Ex-WH spokesperson Ari Fleischer: "I think it's too early to say that she's the comeback kid. She's got too high a mountain to climb before anybody can say that. You know, to use a football analogy, this is the beginning of the fourth quarter and she's down by about three touchdowns" ("Hannity & Colmes," FNC, 4/22).
NBC's Russert, on Clinton's "sizable" win: "It guarantees she will have the money to run a very competitive race in Indiana. Every cent she gets will keep the plane in the air and to buy TV time on the air. And she will raise enough money. She won't be able to repay her $5 million loan and I don't think Mark Penn will be paid off, but she will be on television in Indiana and North Carolina. No doubt about it" (MSNBC, 4/22).

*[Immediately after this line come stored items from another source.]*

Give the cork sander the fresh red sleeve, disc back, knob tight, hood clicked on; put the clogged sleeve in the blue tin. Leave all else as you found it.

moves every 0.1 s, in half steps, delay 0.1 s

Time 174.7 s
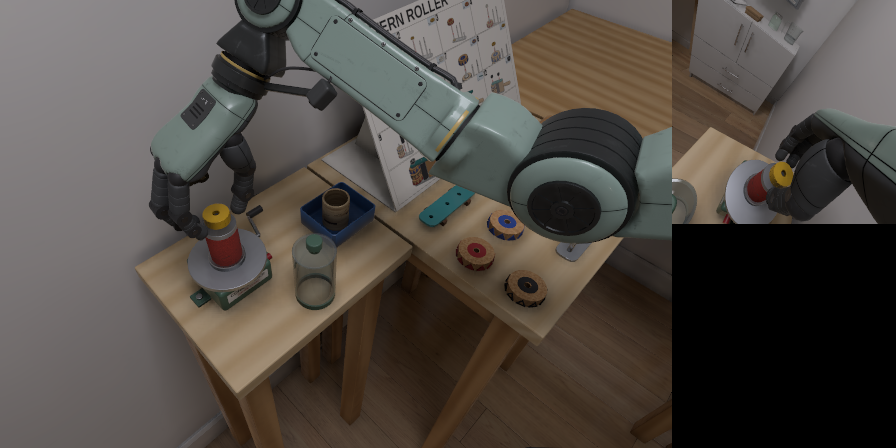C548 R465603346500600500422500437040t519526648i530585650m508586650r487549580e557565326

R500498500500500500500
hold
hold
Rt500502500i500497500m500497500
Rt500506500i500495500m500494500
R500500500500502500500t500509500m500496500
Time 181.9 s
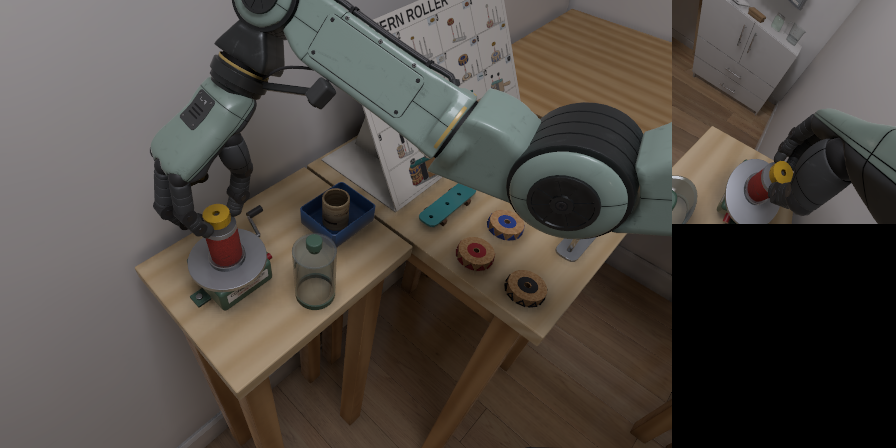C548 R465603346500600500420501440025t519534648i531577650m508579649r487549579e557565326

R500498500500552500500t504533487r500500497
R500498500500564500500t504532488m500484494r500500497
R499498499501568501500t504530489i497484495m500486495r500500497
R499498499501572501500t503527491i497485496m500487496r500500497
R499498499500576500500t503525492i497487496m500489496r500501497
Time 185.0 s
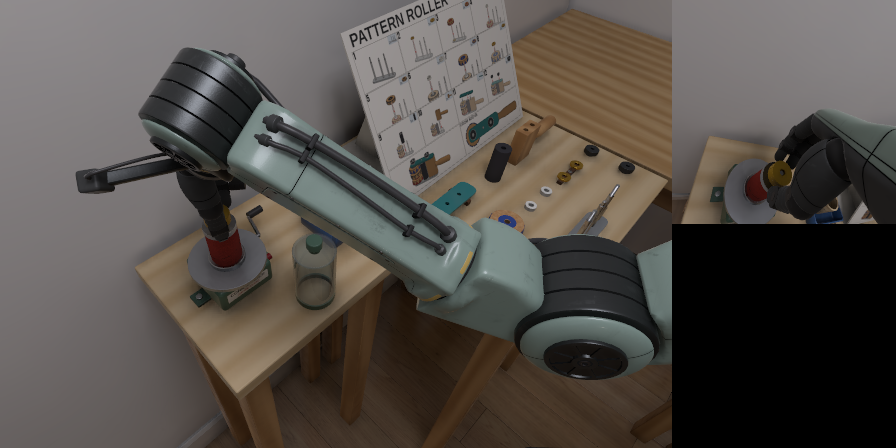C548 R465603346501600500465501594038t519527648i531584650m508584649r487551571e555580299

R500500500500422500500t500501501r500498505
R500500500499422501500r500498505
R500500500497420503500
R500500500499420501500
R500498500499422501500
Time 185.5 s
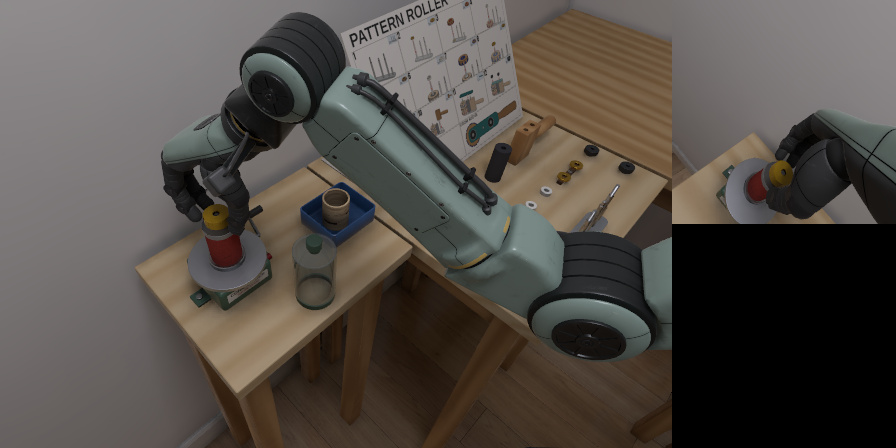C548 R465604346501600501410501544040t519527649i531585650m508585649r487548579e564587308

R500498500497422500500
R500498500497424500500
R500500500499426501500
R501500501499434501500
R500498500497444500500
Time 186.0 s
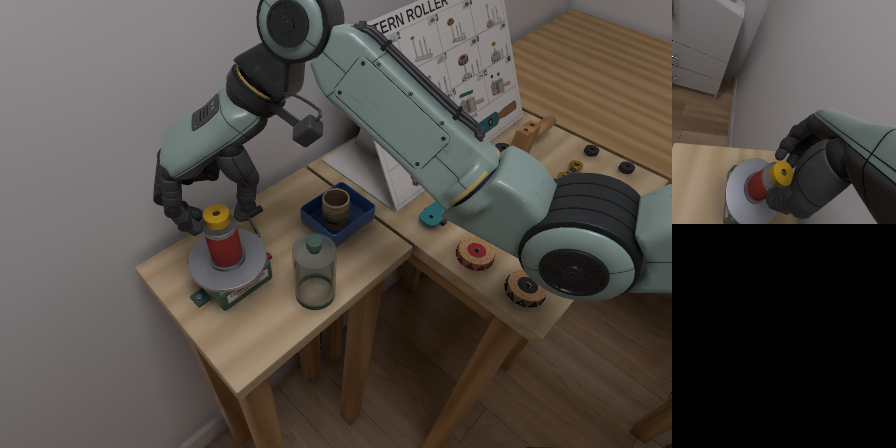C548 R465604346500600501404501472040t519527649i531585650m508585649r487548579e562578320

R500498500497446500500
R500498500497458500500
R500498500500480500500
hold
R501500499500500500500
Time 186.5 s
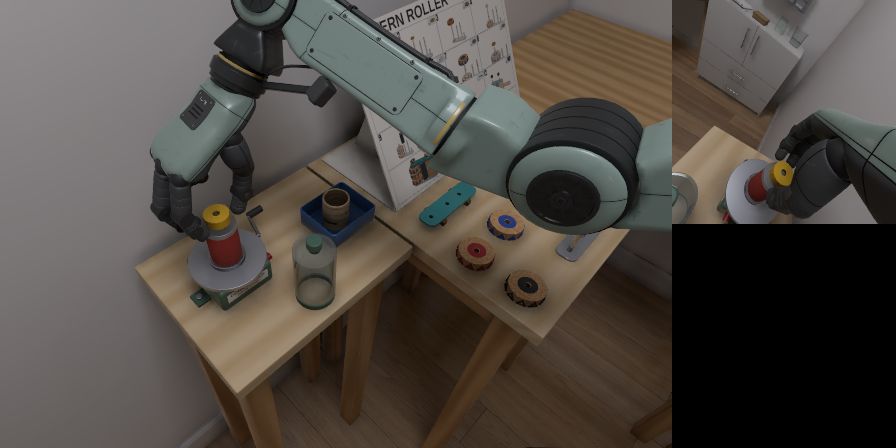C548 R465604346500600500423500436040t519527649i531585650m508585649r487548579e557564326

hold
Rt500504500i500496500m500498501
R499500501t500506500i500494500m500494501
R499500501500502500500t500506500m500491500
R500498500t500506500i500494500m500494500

After the jump, more on PA and another Bill Clinton episode on the campaign trail (KATHERINE LEHR).
On HRC's victory speech:
CNN's King, asked what stood out: "Tenacity, as she's going on. She understands the math. She knows the math. She doesn't mention it in her speech. The other thing that jumped out at me in about the first minute of the speech, she said, 'Send money.' She's winning tonight, but guess what? She knows that Obama has more money in the bank. She is low on money. Two weeks now to two critical contests. Striking to hear a candidate, as she says, 'Thank you, I win,' but almost in her very next breath say, 'Send money'" (4/22).
GOP pollster Frank Luntz: "Fantastic, absolutely the best speech that I have heard her give. Words will become solutions, hope will become reality -- drawing a clear, crisp contrast with Barack Obama, trying to say that while he is offering something, she is actually going to deliver it. ... Perfect tone, almost perfect delivery, an audience that was clearly engaged" ("Hannity & Colmes," FNC, 4/22).

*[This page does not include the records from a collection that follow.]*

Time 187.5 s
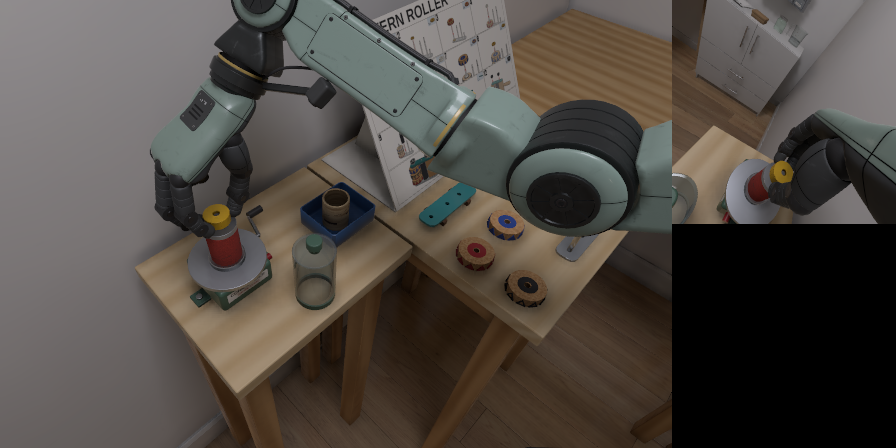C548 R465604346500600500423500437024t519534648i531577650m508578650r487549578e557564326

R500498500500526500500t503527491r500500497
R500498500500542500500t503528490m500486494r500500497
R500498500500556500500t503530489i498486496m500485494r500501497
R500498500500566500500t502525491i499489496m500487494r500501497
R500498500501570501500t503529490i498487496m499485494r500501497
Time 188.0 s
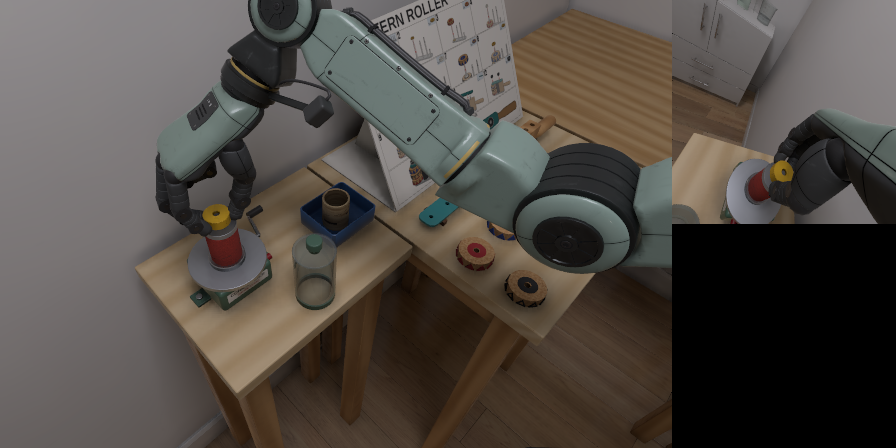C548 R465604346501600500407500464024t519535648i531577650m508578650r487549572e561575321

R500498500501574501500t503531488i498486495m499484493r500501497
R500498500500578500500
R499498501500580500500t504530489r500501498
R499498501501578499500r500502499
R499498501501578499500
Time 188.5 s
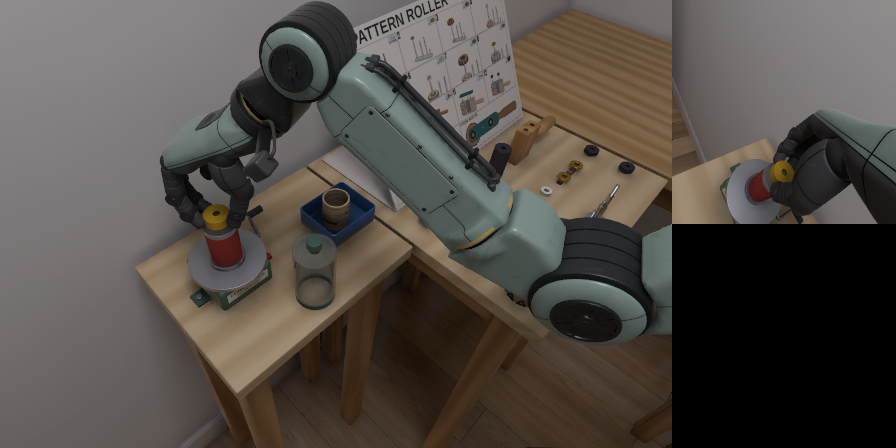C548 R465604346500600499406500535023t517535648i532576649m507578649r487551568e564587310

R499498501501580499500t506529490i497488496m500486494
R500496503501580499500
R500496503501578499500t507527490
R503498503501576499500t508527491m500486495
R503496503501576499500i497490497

Dem strategist Donna Brazile: "I thought Senator Clinton tonight in her speech really didn't speak to superdelegates and try to address some of the process questions about electability. Rather, she talked to the voters. She talked to the American people. ... She was talking to the voters in Indiana and North Carolina and the upcoming states. Because she knows that, in order to win or to have a chance of winning, she must win another big state" (CNN, 4/22).
On Barack Obama's speech:
MSNBC's Olbermann: "It did not have seemingly the effect Senator Clinton's speech did" (4/22).
And HRC did the rounds on today's a.m. shows. See today's Hotline for more.
DENY, DENY, DENY
There was also talk about B. Clinton contradicting himself.
MSNBC's Matthews: "Did the president or did he not say on radio in Philadelphia yesterday that the Obama campaign played the race card against him? Yes, he did. ... And then this morning, talking to our reporter, he denied having said that. I'm just going to the fact here, not the argument. ... I'm not sure he built the usual escape hatch that Bill Clinton likes to build" ("Hardball," 4/22).
NBC's Mitchell: "The Clinton people do have several memos from people inside the Obama campaign suggesting all of this racial bias on Bill Clinton's part. He obviously feels very deeply, very sensitively that this is unfair. He really does not see what happened in South Carolina as a way a lot of other people do see it, the way he's been criticized for it. ... And then today when questioned about it, he bristled and it's classic Bill Clinton" (MSNBC, 4/22).